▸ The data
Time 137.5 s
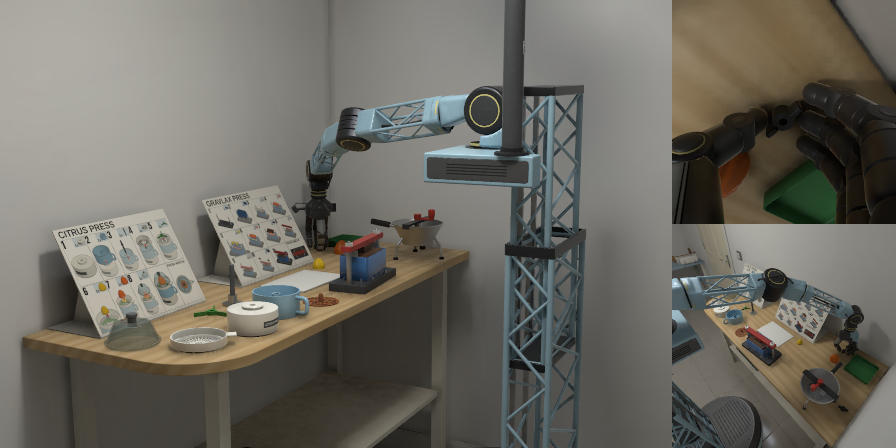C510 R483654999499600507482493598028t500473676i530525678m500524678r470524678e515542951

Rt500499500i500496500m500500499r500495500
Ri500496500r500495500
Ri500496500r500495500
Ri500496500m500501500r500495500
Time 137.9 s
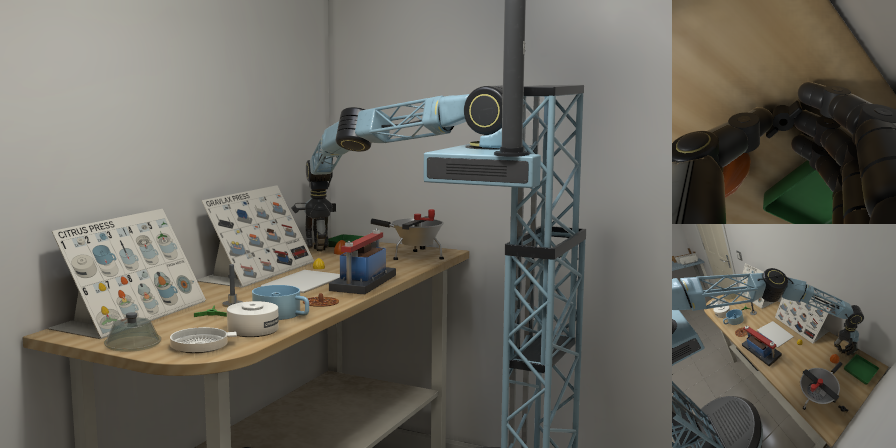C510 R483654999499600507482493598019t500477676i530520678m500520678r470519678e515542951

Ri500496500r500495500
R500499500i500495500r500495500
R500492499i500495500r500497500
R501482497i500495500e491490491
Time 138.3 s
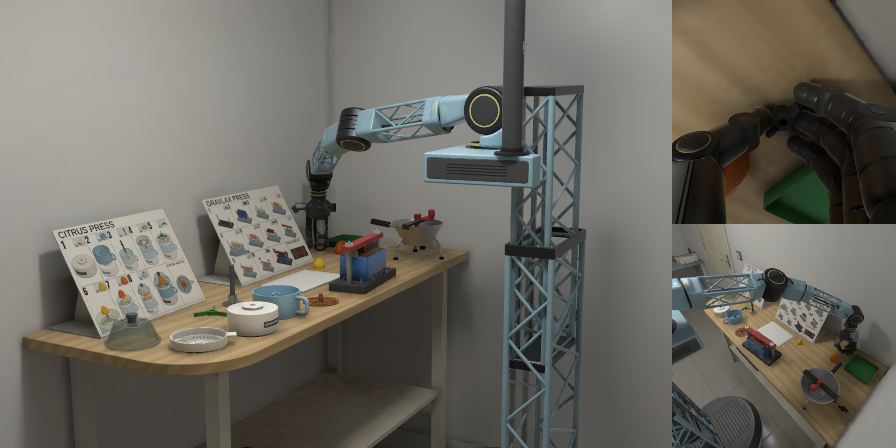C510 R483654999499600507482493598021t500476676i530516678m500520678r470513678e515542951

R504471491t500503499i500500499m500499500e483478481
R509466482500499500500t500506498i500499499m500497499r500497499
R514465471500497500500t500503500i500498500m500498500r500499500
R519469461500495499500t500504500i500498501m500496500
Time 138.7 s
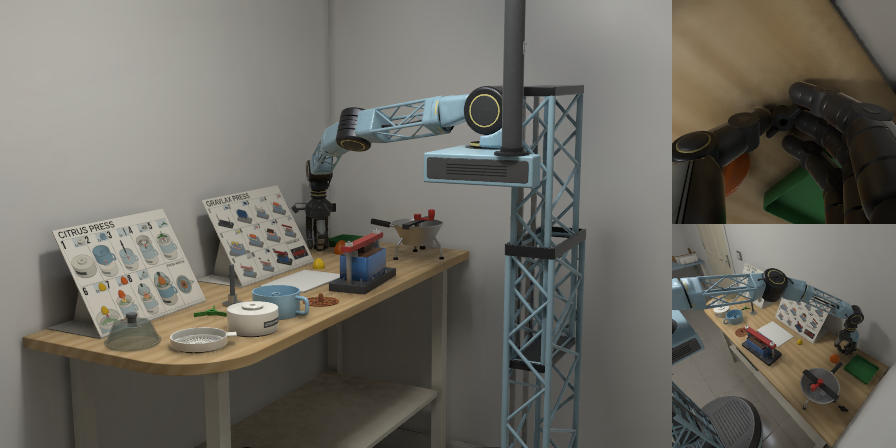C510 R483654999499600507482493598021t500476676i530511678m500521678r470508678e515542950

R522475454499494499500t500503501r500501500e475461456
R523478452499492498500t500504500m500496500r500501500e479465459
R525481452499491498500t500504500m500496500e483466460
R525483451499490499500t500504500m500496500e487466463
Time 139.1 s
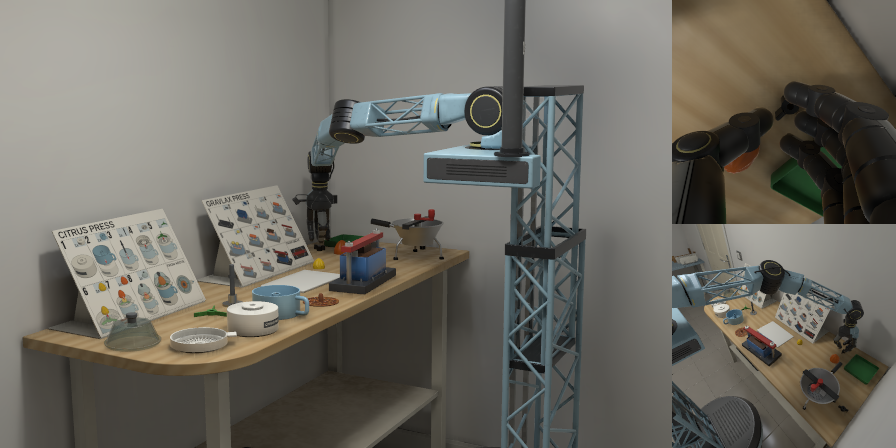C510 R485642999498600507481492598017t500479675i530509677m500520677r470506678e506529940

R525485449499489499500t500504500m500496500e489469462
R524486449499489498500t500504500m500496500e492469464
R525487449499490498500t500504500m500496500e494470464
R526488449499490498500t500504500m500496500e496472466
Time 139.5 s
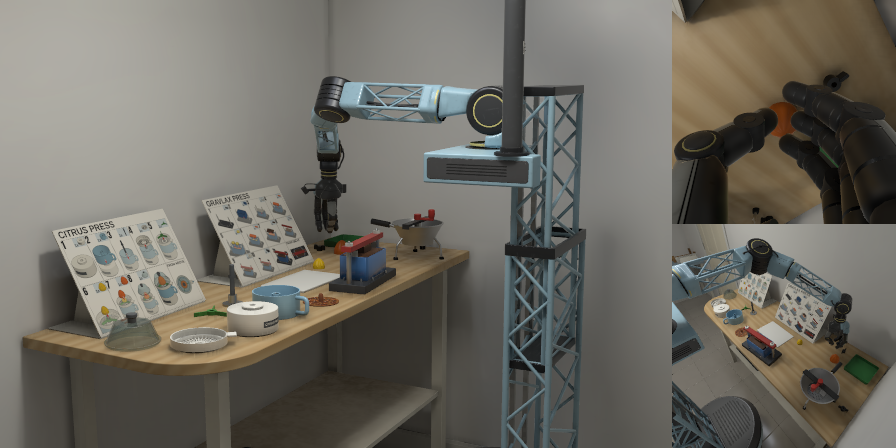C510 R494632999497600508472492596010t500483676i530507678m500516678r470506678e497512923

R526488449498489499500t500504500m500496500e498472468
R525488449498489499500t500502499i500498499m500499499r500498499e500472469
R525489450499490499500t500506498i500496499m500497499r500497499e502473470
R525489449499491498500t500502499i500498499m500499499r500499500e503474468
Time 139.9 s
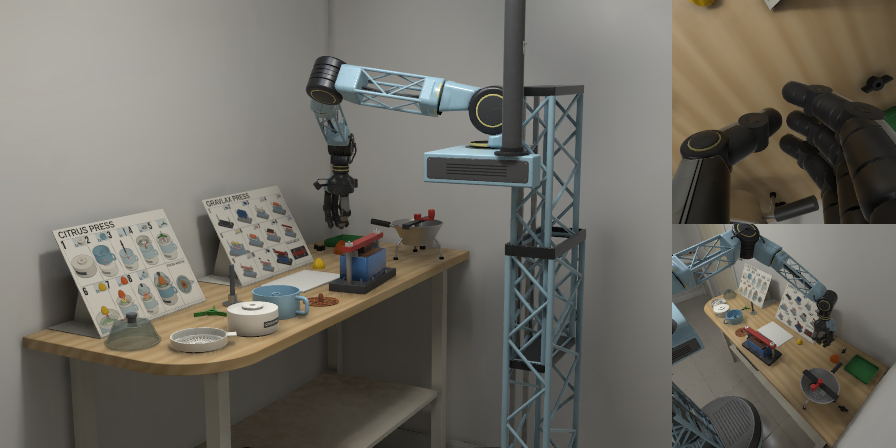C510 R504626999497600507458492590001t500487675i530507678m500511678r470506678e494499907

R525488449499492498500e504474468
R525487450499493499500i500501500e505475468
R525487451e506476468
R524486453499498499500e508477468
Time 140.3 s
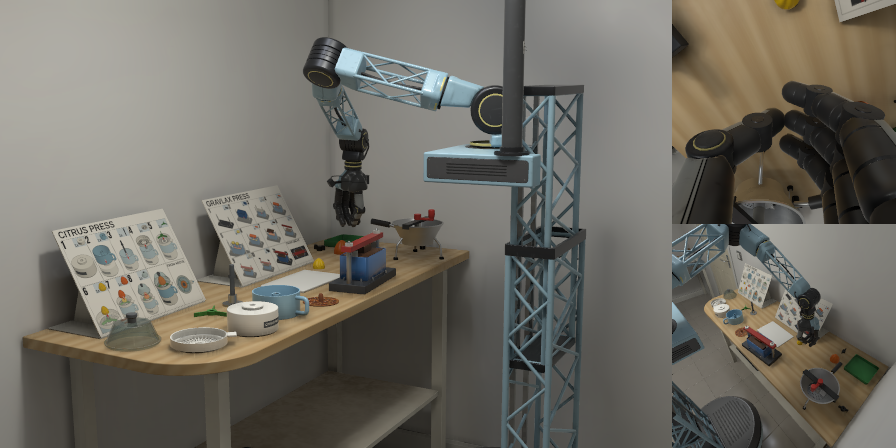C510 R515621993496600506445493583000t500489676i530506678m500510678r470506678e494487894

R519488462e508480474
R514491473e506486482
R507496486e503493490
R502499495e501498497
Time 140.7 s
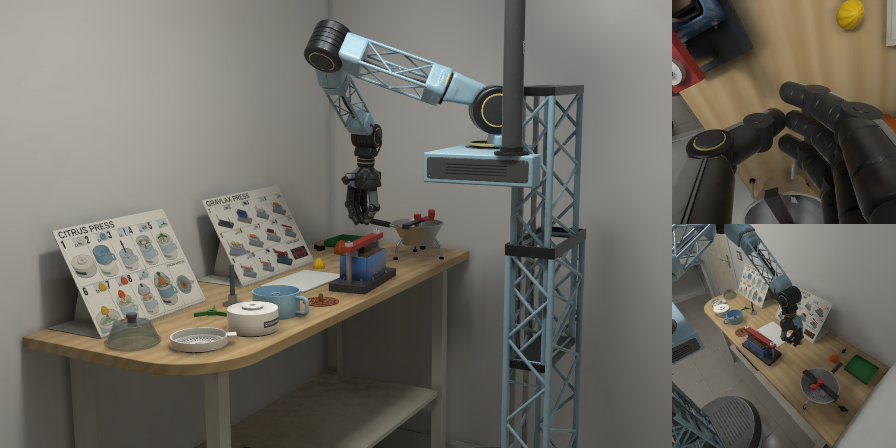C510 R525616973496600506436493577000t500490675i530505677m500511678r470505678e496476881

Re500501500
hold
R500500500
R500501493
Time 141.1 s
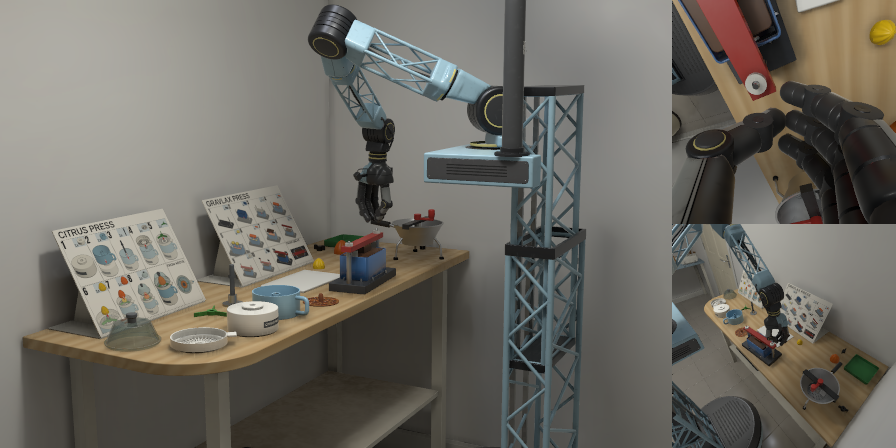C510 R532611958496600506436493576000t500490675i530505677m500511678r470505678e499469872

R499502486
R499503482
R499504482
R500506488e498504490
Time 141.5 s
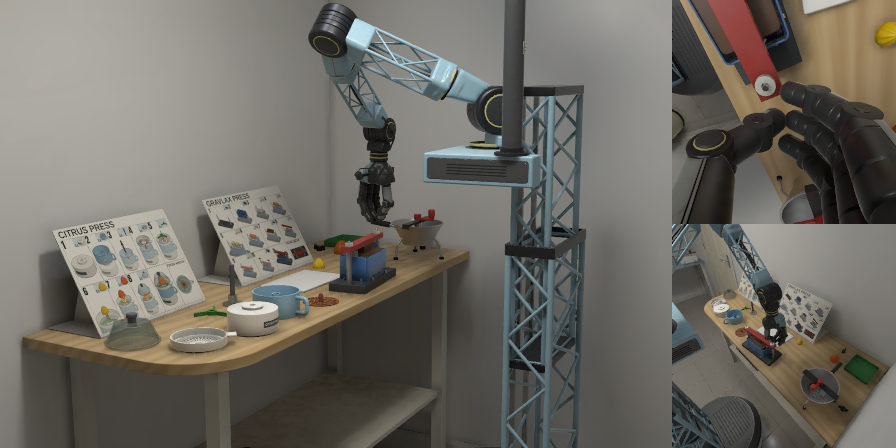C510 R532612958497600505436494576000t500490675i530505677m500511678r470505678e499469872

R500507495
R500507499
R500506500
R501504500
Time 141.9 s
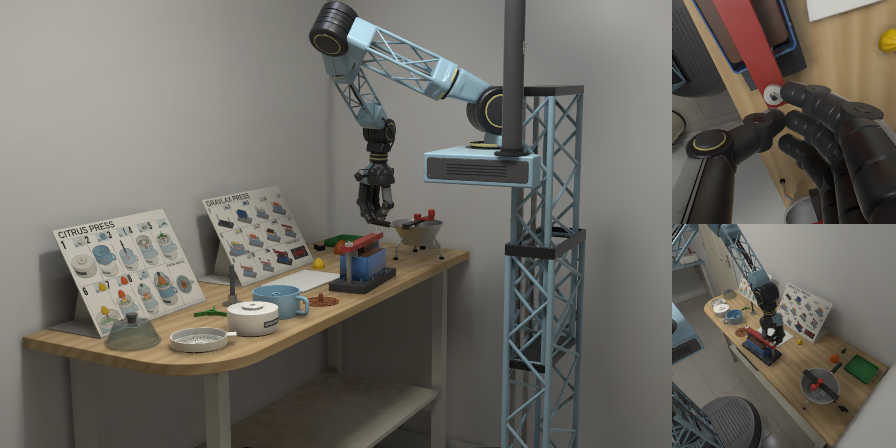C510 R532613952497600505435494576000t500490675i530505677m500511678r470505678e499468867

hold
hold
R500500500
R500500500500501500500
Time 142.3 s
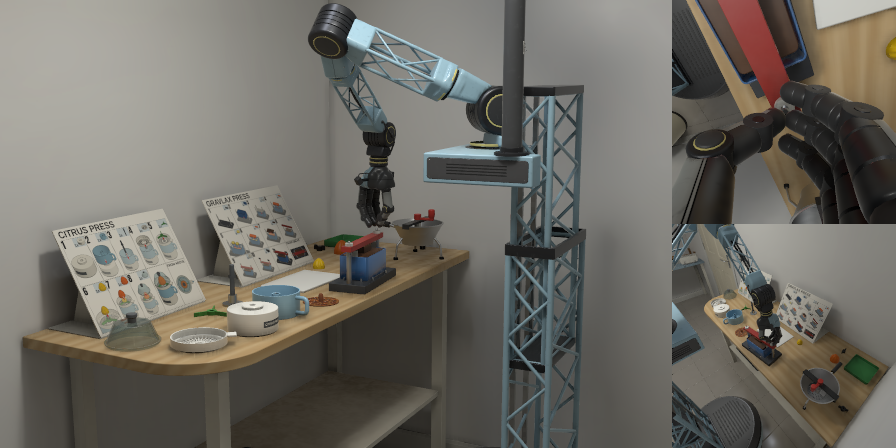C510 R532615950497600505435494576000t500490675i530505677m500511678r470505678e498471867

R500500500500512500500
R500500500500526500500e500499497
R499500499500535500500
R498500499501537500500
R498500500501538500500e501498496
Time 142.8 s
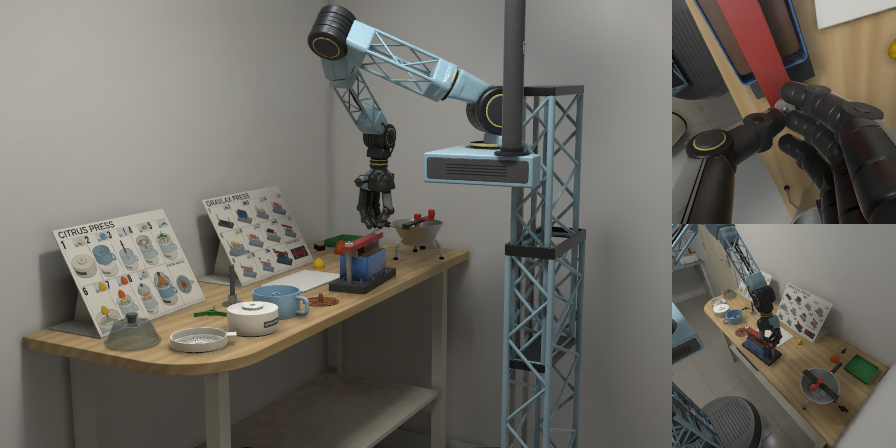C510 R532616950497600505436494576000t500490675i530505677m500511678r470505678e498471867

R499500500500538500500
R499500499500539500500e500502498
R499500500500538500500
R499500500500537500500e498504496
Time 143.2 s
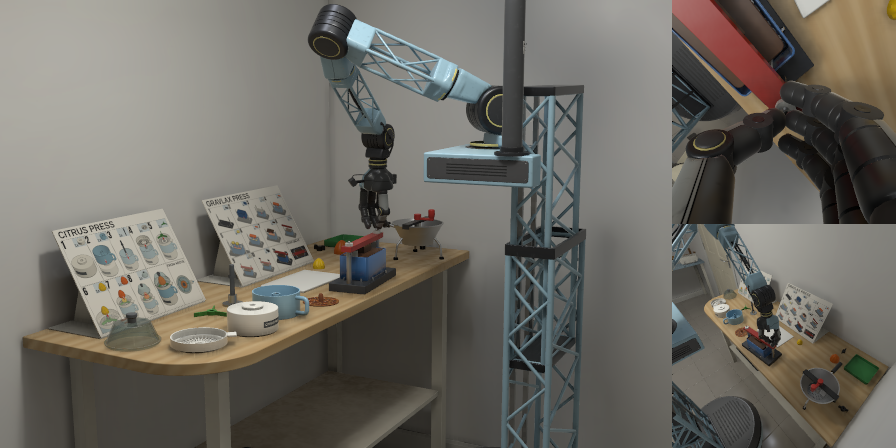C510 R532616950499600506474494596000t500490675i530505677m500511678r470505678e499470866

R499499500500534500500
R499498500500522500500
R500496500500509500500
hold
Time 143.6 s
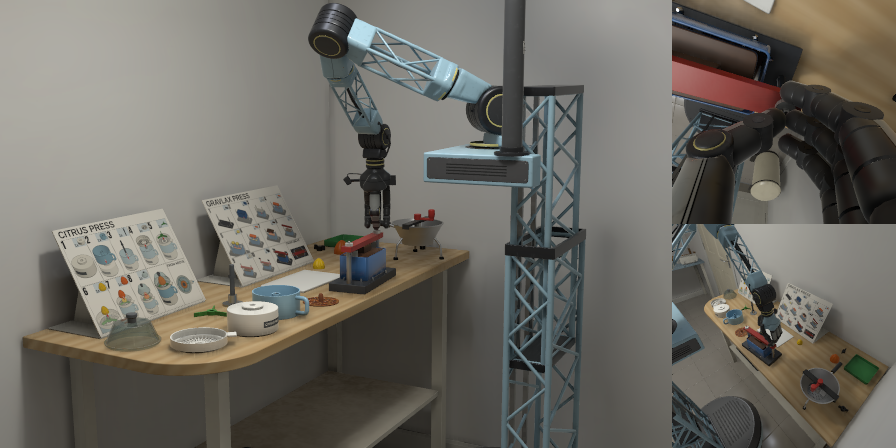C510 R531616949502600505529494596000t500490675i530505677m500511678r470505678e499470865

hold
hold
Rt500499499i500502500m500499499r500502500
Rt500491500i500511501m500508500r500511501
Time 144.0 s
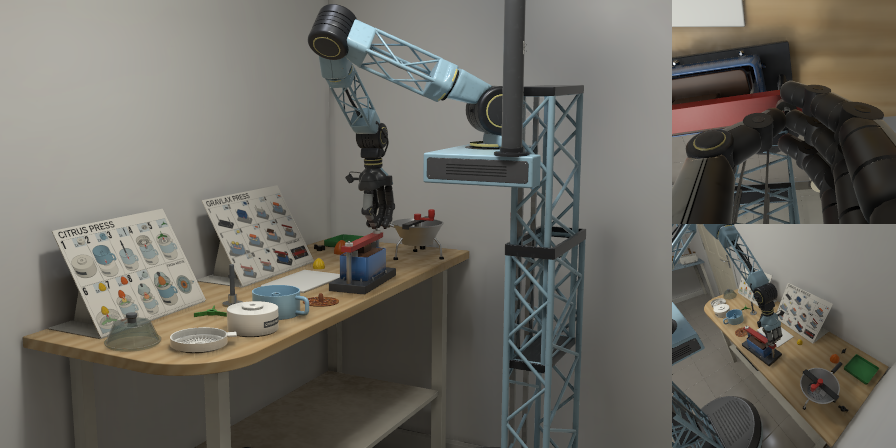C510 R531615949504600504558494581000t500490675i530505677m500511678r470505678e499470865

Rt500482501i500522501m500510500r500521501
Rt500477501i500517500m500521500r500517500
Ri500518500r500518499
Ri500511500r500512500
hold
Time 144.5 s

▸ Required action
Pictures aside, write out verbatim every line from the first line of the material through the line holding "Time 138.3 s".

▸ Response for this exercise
Time 137.5 s
C510 R483654999499600507482493598028t500473676i530525678m500524678r470524678e515542951

Rt500499500i500496500m500500499r500495500
Ri500496500r500495500
Ri500496500r500495500
Ri500496500m500501500r500495500
Time 137.9 s
C510 R483654999499600507482493598019t500477676i530520678m500520678r470519678e515542951

Ri500496500r500495500
R500499500i500495500r500495500
R500492499i500495500r500497500
R501482497i500495500e491490491
Time 138.3 s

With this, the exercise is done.